Treatment of HTR-8/SVneo and BeWo cell lines with rhCNTF
Both placental cell lines express CNTFRα. After seeding at confluence (1.5 104/cm2), they were incubated with 20, 50 or 100 ng/ml recombinant human (rh) CNTF (cat. #257-NT-010, R&D Systems, Minneapolis, MN, USA) for 15 min, to investigate the possible signalling pathways triggered by CNTF. We focused on 3 possible pathways where the IL-6 cytokine family is commonly involved, the JAK2/STAT3, PI3K/AKT and MAPK/ERK pathways.

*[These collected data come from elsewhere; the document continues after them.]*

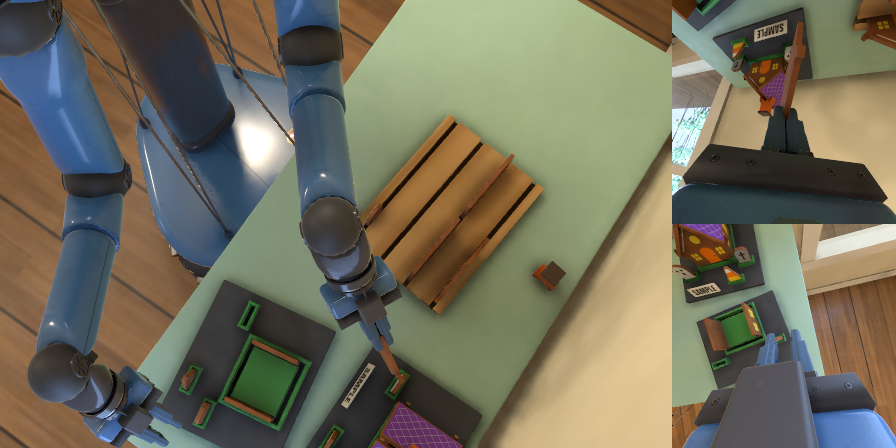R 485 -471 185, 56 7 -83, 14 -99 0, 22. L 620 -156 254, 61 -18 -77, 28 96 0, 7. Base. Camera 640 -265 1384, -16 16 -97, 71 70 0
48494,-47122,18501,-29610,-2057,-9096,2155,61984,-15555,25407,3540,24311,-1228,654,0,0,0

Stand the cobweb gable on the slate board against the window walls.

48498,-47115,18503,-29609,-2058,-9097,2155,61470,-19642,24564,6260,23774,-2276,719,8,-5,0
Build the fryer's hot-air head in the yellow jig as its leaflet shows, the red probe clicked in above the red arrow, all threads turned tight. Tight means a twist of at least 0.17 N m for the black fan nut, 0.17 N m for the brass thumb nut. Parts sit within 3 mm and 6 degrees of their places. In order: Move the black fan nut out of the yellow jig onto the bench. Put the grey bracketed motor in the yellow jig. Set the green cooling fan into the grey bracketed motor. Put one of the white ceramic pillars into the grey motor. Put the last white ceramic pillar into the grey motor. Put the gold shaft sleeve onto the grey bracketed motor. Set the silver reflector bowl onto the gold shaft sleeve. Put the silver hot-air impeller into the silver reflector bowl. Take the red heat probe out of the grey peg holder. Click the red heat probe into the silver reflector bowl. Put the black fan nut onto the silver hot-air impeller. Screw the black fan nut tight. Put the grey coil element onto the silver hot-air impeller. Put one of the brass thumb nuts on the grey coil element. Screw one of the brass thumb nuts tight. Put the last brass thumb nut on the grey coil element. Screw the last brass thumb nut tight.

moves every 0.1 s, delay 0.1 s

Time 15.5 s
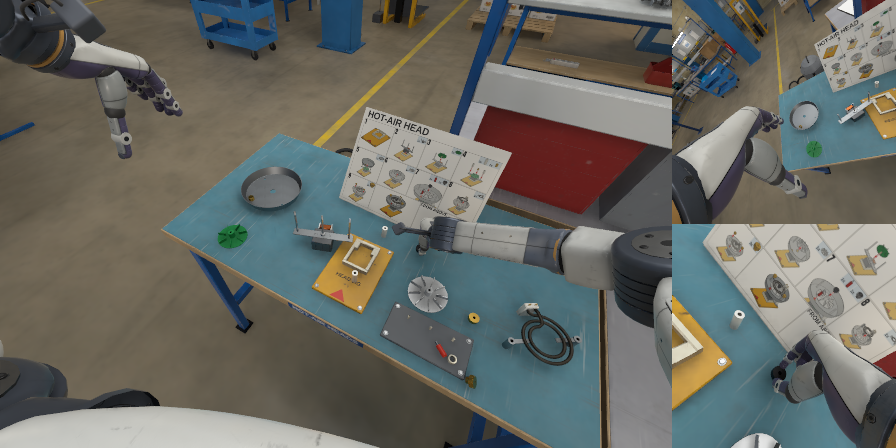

The two cell lines were also treated with two pSTAT3 inhibitors, AG490 and curcumin (Merck, Darmstadt, Germany), to assess the specificity of CNTF action. To do so, HTR-8/SVneo cells were incubated with 100 µM AG490 or 15 µM curcumin with/without 50 ng/ml rhCNTF for 24 h in suitable media. The doses were chosen after evaluation of pSTAT3 inhibition in a dose–response curve.
Viable counts were routinely performed using the trypan blue dye exclusion test. All experiments were conducted in triplicate and were repeated at least 3 times.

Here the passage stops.